Após ser deixado em casa por Jackson Hyung, me sentindo mais leve emocionalmente, me joguei no sofá e fiquei me entretendo nas minhas redes socias. Inesperadamente, recebo uma mensagem de Jackson hyung pedindo para eu não ir atrás de Jaebeom, pois ele tinha que ganhar uma aposta contra a Noona. Mas, de acordo com ele também, eu não devia me preocupar, pois Jaebeom viria até mim. Perdido, pior que cego em tiroteio, fiquei um tempo encarando o aparelho telefónico; buscando um significado para o pedido do cientista. Eu gostava de Jaebeom, arriscava a dizer que poderia ama-lo, mas não tinha coragem para ir até ele e mesmo que tivesse; o que eu faria? Como me declarar? Ele, sem dúvida, me rejeitaria e, provavelmente, diria que o sentimento é só por causa do passado. Ahhhhh, que complicação! Me sinto frustrado e essa mensagem não ajudou em nada. Cabisbaixo, com a mente cheia de imagens de um certo moreno, me levantei do sofá ao ouvir a companhia tocar de forma incessante.

- Já vai! – Exclamo, agoniado com tamanho barulho, abrindo a porta com tudo. – O faz aq...

As palavras morrem em minha boca ao sentir os lábios de Jaebeom- o indivíduo que tocava a companhia como se sua vida dependesse disso, sobre os meus em um simples selinho. O contato simples foi rompido, tão rapidamente quanto foi dado, e me permitiu a visão de um Jaebeom com as bochechas vermelhas e os olhos felinos envergonhados.

- Youngjae, você me deixa louco! – Ele diz, com uma voz baixa, fazendo um sorriso adornar meus lábios. – Desculpe se lhe assustei, mas eu precisava resolver logo isso. Eu gosto de você, tem um tempo já, e eu não quero mais te deixar escapar. Esse sentimento que habita o fundo do meu coração, bom, não gostaria que ele sumisse. Então, por favor, fique ao meu lado. – Completa olhando, pela primeira vez, diretamente para meus olhos.

Surpreso e sem palavras, foi assim que fiquei. Eu não sabia o que dizer! As borboletas faziam festa em meu estômago e meu coração parecia pular dentro da minha caixa torácica.

          - Eu entendo se você não sentir o mesmo.... desculpe pelo beijo. – Jaebeom volta a dizer, tendo o olhar no chão, despertando-me de minhas divagações.

          - Beomie, espera! – Grito, segurando o pulso do mesmo, impedindo a sua saída.
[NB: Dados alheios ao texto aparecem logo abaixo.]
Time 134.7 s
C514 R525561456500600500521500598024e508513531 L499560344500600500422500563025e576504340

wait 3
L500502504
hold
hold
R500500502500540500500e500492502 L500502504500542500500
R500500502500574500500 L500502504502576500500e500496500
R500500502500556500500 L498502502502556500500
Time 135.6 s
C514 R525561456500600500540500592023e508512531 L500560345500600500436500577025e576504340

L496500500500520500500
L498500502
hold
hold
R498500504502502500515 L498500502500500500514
Jaebeom me encarou curioso e, no fundo de seus olhos, eu pude ver o medo da rejeição. Inicialmente, por ter muitos sentimentos em mim e não possuir palavras para descreve-los, fixei meu olhar nos orbes felinos do Im. Ainda segurando seu pulso, segurei aquele olhar e o puxei para mais perto de mim. Nossos corpos estavam juntos e só uma coisa se passava por minha cabeça; e foi ela que realizei. Surpreendendo a pessoa a minha frente, juntei nossos lábios em um beijo de verdade. Timidamente, as mãos de Jaebeom foram para minha nuca, enquanto as minhas se posicionavam em sua cintura. Nosso osculo se encaixava perfeitamente e as sensações que passavam por meu corpo, por causa do contato, me conduziam as nuvens. O contato tão esperado foi rompido quando o oxigênio se fez necessário e nós nos separamos envergonhados.
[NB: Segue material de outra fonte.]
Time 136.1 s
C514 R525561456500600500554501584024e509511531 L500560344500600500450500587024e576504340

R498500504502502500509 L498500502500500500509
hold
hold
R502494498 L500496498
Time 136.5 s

          - Eu sou louco por você, Jaebeom! – Exclamo abraçando o corpo do mais velho. – Gosto de você há tanto tempo, Beomie. Você foi minha luz, meu melhor amigo no passado e no presente. – Sussurro em seu ouvido e sinto ele retribuir meu abraço.
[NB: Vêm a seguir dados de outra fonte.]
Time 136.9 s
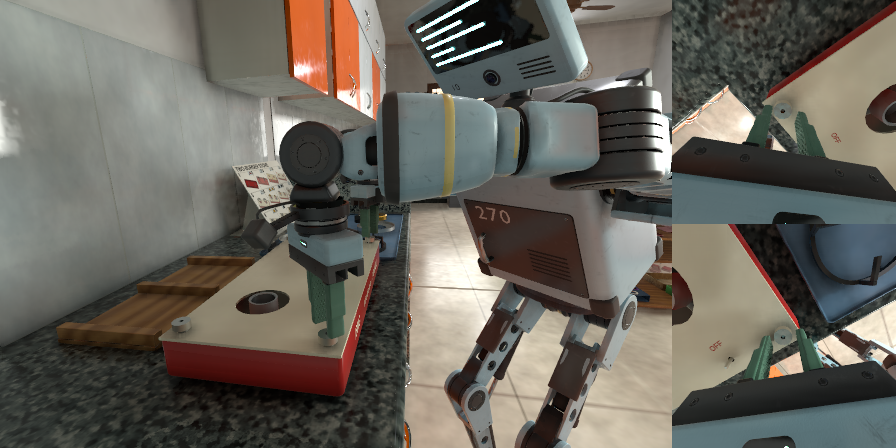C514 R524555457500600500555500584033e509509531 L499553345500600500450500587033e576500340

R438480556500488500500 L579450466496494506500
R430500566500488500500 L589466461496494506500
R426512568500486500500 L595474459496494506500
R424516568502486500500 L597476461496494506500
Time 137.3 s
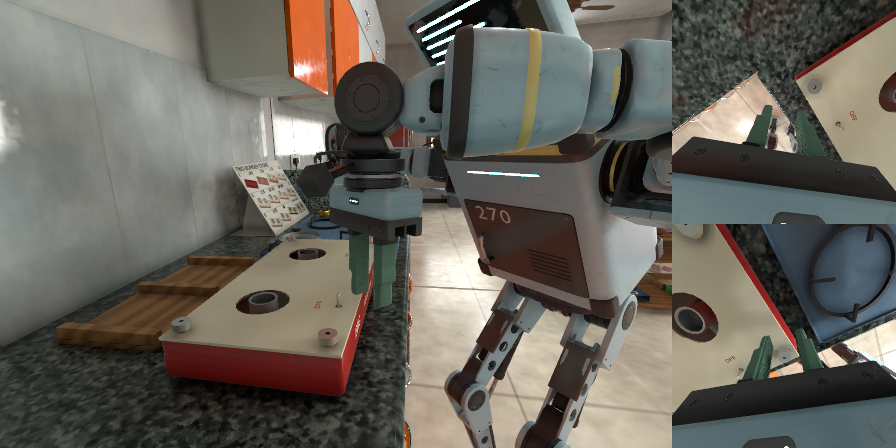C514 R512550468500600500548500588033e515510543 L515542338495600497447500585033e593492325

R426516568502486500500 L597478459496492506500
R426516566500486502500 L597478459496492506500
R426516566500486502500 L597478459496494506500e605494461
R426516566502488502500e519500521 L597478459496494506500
          - Desculpa por ter fugido e obrigado por ter visto o homem por trás da sombra. Obrigado por me aceitar! – Jaebeom sussurra e sinto suas lágrimas molharem minha blusa.

          - Sempre, Beomie. Porque se eu vivesse mil vezes, te amaria a cada reencarnação. – Digo, segurando o rosto do mais velho, juntando nossos lábios em seguida.

          “Ainda que eu vivesse mil vezes, te amaria a cada reencarnação.”

 

          Hospital – Jackson Wang

- Sabe que ganhei a aposta, não é? – Jackson pergunta sua parceira.

- Eu vou cumprir, Jack! – Exclama com uma falsa tristeza. - Já pode marcar o nosso encontro, Wang. Estou ansiosa para ele! – Continua ela, revelando sua felicidade, piscando na direção do chinês.